Machine Learning-Based Prediction of Crystal Systems and Space Groups from Inorganic Materials Compositions

Structural information of materials such as the crystal systems and space groups are highly useful for analyzing their physical properties. However, the enormous composition space of materials makes experimental X-ray diffraction (XRD) or first-principle-based structure determination methods infeasible for large-scale material screening in the composition space. Herein, we propose and evaluate machine-learning algorithms for determining the structure type of materials, given only their compositions. We couple random forest (RF) and multiple layer perceptron (MLP) neural network models with three types of features: Magpie, atom vector, and one-hot encoding (atom frequency) for the crystal system and space group prediction of materials. Four types of models for predicting crystal systems and space groups are proposed, trained, and evaluated including one-versus-all binary classifiers, multiclass classifiers, polymorphism predictors, and multilabel classifiers.
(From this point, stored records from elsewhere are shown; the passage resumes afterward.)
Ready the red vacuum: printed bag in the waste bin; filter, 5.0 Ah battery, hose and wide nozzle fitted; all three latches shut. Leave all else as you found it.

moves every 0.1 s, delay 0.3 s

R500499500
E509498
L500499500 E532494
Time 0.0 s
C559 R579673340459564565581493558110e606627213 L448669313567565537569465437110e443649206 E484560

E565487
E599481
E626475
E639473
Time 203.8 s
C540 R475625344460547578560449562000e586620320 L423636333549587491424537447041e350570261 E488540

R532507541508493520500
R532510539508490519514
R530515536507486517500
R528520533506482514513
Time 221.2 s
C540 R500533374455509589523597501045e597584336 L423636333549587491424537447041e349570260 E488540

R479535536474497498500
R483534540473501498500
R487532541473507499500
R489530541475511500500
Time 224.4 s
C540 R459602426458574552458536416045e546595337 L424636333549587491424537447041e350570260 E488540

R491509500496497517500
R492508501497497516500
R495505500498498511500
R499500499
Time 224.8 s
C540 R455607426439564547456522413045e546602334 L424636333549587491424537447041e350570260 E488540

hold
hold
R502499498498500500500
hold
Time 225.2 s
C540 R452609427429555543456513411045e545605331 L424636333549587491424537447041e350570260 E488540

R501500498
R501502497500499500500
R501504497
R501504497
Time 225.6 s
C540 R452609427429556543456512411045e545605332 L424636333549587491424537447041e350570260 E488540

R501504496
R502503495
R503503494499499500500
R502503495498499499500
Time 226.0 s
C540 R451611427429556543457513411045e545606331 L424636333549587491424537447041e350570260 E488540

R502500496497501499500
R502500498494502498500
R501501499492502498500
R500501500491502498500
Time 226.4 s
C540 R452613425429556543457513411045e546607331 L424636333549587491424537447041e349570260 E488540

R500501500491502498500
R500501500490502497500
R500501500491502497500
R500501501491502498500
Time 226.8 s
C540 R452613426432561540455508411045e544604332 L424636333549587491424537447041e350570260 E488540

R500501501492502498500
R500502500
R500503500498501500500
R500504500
The synthetic minority over-sampling technique (SMOTE) is conducted to mitigate the effects of imbalanced data sets. Our results demonstrate that RF with Magpie features generally outperforms other algorithms for binary and multiclass prediction of crystal systems and space groups, while MLP with atom frequency features is the best one for structural polymorphism prediction. For multilabel prediction, MLP with atom frequency and binary relevance with Magpie models are the best for predicting crystal systems and space groups, respectively. Our analysis of the related descriptors identifies a few key contributing features for structural-type prediction such as electronegativity, covalent radius, and Mendeleev number. Our work thus paves a way for fast composition-based structural screening of inorganic materials via predicted material structural properties.